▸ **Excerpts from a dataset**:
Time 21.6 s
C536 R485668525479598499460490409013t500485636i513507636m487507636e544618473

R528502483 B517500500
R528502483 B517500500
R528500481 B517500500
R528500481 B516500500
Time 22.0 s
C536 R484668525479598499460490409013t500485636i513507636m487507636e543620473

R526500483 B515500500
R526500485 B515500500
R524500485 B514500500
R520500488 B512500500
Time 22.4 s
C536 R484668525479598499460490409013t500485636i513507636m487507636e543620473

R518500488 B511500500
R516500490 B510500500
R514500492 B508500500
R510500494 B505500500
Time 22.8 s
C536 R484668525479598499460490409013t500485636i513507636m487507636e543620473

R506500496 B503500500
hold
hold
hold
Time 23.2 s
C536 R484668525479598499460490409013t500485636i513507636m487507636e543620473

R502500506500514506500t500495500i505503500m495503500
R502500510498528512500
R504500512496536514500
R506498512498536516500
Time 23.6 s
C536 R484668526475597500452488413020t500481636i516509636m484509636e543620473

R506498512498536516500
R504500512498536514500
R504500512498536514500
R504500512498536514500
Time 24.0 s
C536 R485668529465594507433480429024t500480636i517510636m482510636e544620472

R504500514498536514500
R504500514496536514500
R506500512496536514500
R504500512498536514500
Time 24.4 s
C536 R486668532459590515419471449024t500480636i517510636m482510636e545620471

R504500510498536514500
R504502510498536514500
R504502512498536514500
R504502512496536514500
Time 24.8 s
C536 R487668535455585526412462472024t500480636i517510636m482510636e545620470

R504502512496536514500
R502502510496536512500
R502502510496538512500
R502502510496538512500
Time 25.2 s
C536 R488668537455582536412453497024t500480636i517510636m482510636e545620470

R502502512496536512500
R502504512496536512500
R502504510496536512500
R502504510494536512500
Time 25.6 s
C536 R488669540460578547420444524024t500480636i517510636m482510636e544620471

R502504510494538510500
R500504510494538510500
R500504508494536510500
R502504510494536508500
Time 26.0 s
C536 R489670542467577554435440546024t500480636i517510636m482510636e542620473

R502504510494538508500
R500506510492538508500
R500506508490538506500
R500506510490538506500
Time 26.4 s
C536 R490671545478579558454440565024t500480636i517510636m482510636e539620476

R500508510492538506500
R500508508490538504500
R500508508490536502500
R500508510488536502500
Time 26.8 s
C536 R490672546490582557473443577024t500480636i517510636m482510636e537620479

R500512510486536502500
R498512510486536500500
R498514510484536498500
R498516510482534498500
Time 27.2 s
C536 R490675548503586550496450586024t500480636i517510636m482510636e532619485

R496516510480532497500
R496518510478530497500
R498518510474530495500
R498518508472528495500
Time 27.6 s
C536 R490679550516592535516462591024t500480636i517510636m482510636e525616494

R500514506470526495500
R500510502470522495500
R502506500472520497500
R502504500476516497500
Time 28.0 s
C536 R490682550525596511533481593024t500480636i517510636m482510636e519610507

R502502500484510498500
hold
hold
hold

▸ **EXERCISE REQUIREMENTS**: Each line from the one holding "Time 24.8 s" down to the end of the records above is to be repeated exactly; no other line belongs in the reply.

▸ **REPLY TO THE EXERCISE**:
Time 24.8 s
C536 R487668535455585526412462472024t500480636i517510636m482510636e545620470

R504502512496536514500
R502502510496536512500
R502502510496538512500
R502502510496538512500
Time 25.2 s
C536 R488668537455582536412453497024t500480636i517510636m482510636e545620470

R502502512496536512500
R502504512496536512500
R502504510496536512500
R502504510494536512500
Time 25.6 s
C536 R488669540460578547420444524024t500480636i517510636m482510636e544620471

R502504510494538510500
R500504510494538510500
R500504508494536510500
R502504510494536508500
Time 26.0 s
C536 R489670542467577554435440546024t500480636i517510636m482510636e542620473

R502504510494538508500
R500506510492538508500
R500506508490538506500
R500506510490538506500
Time 26.4 s
C536 R490671545478579558454440565024t500480636i517510636m482510636e539620476

R500508510492538506500
R500508508490538504500
R500508508490536502500
R500508510488536502500
Time 26.8 s
C536 R490672546490582557473443577024t500480636i517510636m482510636e537620479

R500512510486536502500
R498512510486536500500
R498514510484536498500
R498516510482534498500
Time 27.2 s
C536 R490675548503586550496450586024t500480636i517510636m482510636e532619485

R496516510480532497500
R496518510478530497500
R498518510474530495500
R498518508472528495500
Time 27.6 s
C536 R490679550516592535516462591024t500480636i517510636m482510636e525616494

R500514506470526495500
R500510502470522495500
R502506500472520497500
R502504500476516497500
Time 28.0 s
C536 R490682550525596511533481593024t500480636i517510636m482510636e519610507

R502502500484510498500
hold
hold
hold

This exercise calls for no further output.